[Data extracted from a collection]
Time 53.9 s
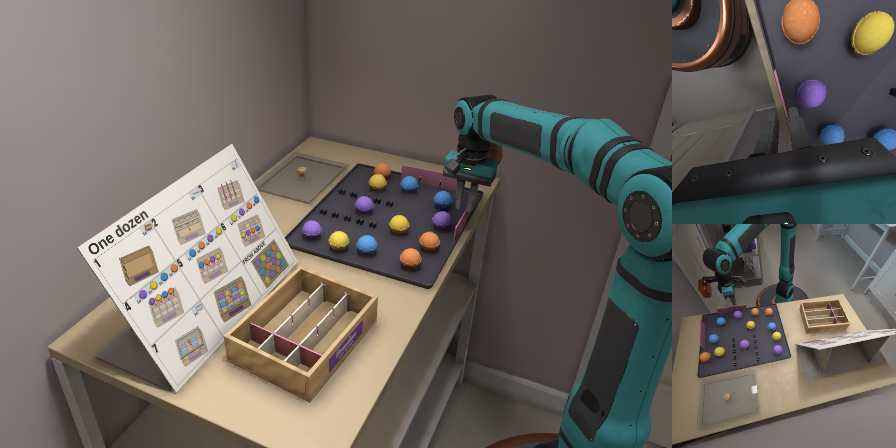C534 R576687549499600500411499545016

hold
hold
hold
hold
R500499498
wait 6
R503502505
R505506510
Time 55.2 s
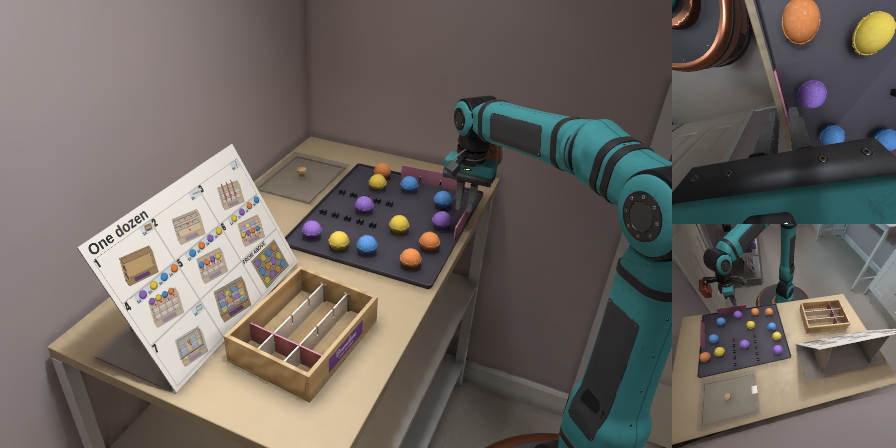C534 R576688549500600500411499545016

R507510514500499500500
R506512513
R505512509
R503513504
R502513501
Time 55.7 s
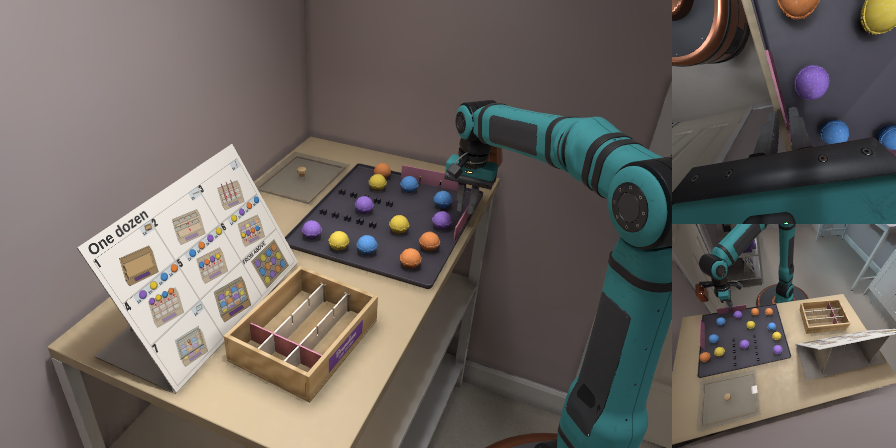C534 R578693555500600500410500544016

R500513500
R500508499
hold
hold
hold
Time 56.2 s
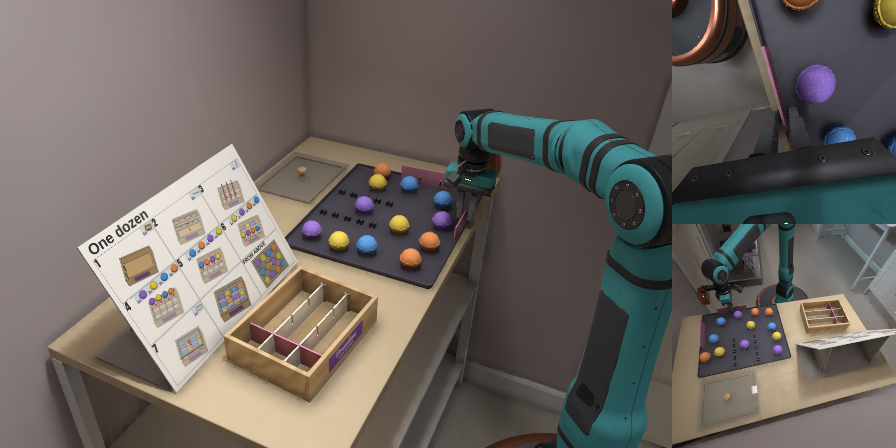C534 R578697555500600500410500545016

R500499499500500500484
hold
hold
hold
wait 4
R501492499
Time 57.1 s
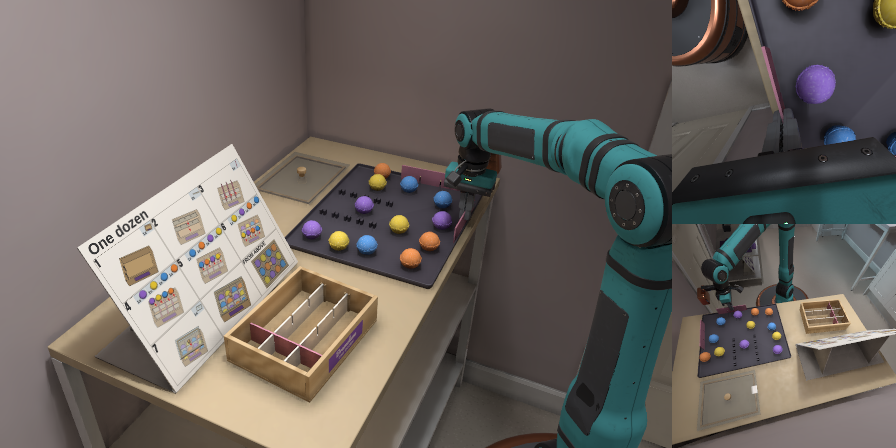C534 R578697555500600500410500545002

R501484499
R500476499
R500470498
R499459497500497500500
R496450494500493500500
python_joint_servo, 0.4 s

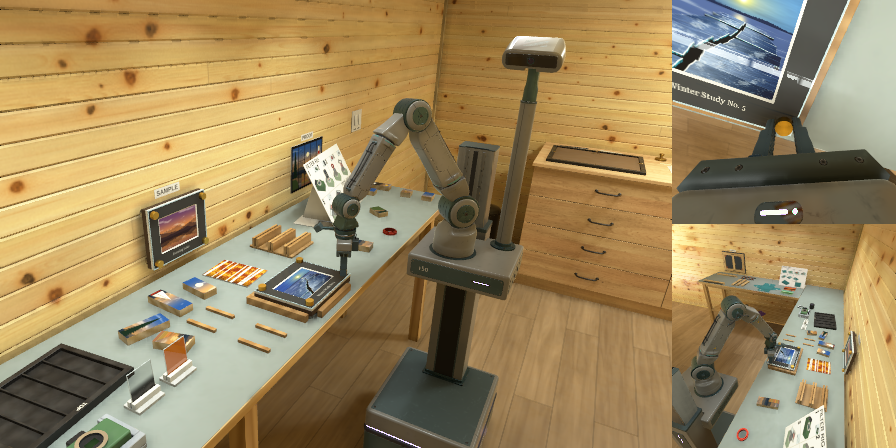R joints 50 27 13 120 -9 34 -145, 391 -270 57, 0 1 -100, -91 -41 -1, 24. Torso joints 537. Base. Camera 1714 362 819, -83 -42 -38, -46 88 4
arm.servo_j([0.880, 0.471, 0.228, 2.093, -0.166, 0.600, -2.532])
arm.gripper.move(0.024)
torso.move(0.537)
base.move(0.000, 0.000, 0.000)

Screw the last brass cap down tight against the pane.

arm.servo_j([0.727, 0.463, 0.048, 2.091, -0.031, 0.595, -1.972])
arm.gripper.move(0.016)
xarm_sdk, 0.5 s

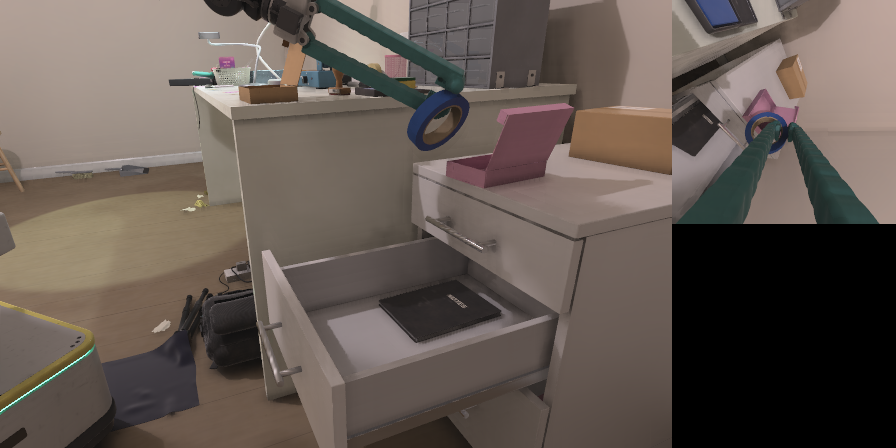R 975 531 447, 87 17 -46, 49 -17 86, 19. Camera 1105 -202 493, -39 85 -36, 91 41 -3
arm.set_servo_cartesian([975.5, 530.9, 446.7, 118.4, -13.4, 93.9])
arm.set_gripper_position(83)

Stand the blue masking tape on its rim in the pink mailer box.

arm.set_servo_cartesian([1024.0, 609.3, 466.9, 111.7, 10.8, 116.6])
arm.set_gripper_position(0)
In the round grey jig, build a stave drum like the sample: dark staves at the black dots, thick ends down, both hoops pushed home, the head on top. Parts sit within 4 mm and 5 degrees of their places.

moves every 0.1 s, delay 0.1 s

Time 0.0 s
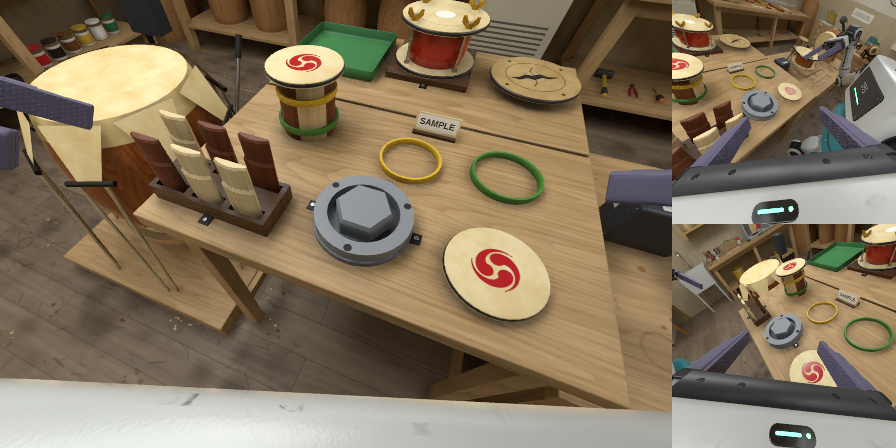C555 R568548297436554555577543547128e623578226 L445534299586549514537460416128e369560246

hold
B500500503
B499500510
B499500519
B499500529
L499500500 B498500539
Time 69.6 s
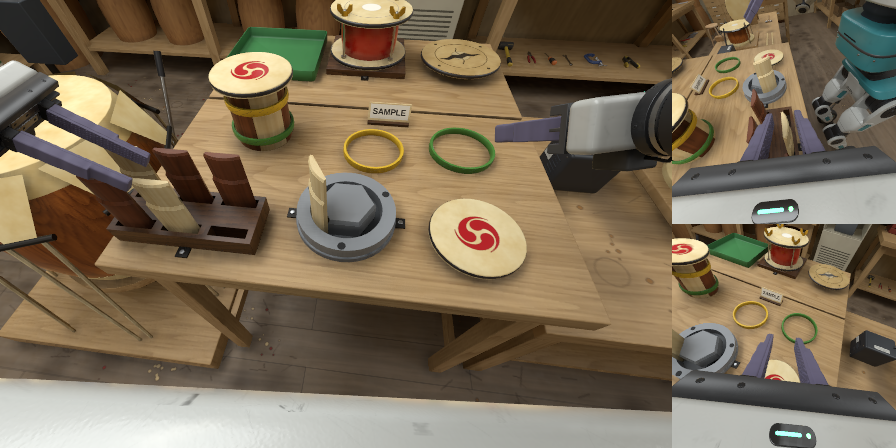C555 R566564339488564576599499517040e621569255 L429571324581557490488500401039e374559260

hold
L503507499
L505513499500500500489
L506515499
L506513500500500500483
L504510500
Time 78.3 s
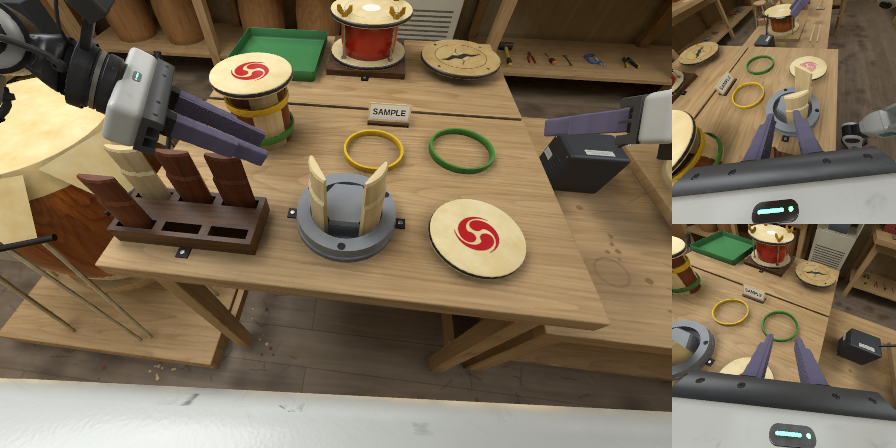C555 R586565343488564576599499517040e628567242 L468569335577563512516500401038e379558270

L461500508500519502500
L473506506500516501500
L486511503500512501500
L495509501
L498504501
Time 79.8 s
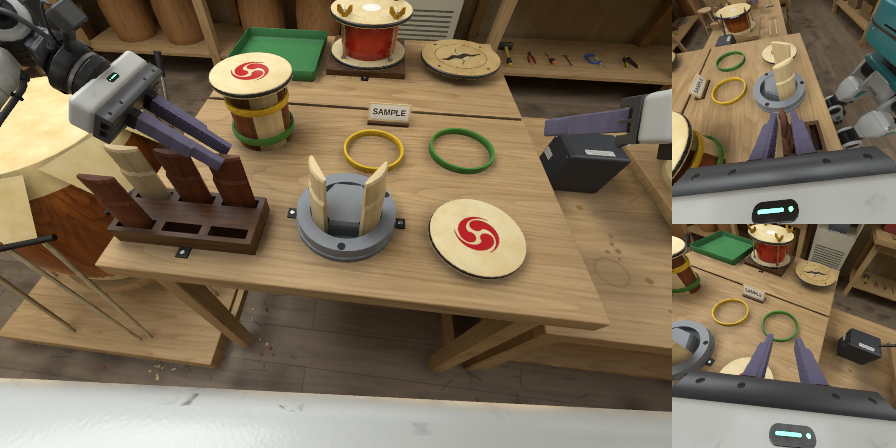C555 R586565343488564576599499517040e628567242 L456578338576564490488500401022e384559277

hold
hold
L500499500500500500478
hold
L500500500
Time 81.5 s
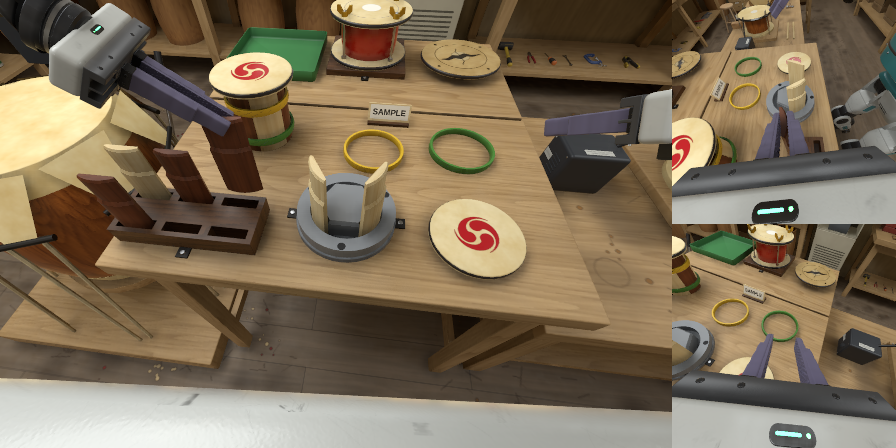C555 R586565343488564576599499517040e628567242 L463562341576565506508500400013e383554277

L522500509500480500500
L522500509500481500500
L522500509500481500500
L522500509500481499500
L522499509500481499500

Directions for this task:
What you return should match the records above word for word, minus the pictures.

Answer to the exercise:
Time 53.9 s
C534 R576687549499600500411499545016

hold
hold
hold
hold
R500499498
wait 6
R503502505
R505506510
Time 55.2 s
C534 R576688549500600500411499545016

R507510514500499500500
R506512513
R505512509
R503513504
R502513501
Time 55.7 s
C534 R578693555500600500410500544016

R500513500
R500508499
hold
hold
hold
Time 56.2 s
C534 R578697555500600500410500545016

R500499499500500500484
hold
hold
hold
wait 4
R501492499
Time 57.1 s
C534 R578697555500600500410500545002

R501484499
R500476499
R500470498
R499459497500497500500
R496450494500493500500
python_joint_servo, 0.4 s

R joints 50 27 13 120 -9 34 -145, 391 -270 57, 0 1 -100, -91 -41 -1, 24. Torso joints 537. Base. Camera 1714 362 819, -83 -42 -38, -46 88 4
arm.servo_j([0.880, 0.471, 0.228, 2.093, -0.166, 0.600, -2.532])
arm.gripper.move(0.024)
torso.move(0.537)
base.move(0.000, 0.000, 0.000)

Screw the last brass cap down tight against the pane.

arm.servo_j([0.727, 0.463, 0.048, 2.091, -0.031, 0.595, -1.972])
arm.gripper.move(0.016)
xarm_sdk, 0.5 s

R 975 531 447, 87 17 -46, 49 -17 86, 19. Camera 1105 -202 493, -39 85 -36, 91 41 -3
arm.set_servo_cartesian([975.5, 530.9, 446.7, 118.4, -13.4, 93.9])
arm.set_gripper_position(83)

Stand the blue masking tape on its rim in the pink mailer box.

arm.set_servo_cartesian([1024.0, 609.3, 466.9, 111.7, 10.8, 116.6])
arm.set_gripper_position(0)
In the round grey jig, build a stave drum like the sample: dark staves at the black dots, thick ends down, both hoops pushed home, the head on top. Parts sit within 4 mm and 5 degrees of their places.

moves every 0.1 s, delay 0.1 s

Time 0.0 s
C555 R568548297436554555577543547128e623578226 L445534299586549514537460416128e369560246

hold
B500500503
B499500510
B499500519
B499500529
L499500500 B498500539
Time 69.6 s
C555 R566564339488564576599499517040e621569255 L429571324581557490488500401039e374559260

hold
L503507499
L505513499500500500489
L506515499
L506513500500500500483
L504510500
Time 78.3 s
C555 R586565343488564576599499517040e628567242 L468569335577563512516500401038e379558270

L461500508500519502500
L473506506500516501500
L486511503500512501500
L495509501
L498504501
Time 79.8 s
C555 R586565343488564576599499517040e628567242 L456578338576564490488500401022e384559277

hold
hold
L500499500500500500478
hold
L500500500
Time 81.5 s
C555 R586565343488564576599499517040e628567242 L463562341576565506508500400013e383554277

L522500509500480500500
L522500509500481500500
L522500509500481500500
L522500509500481499500
L522499509500481499500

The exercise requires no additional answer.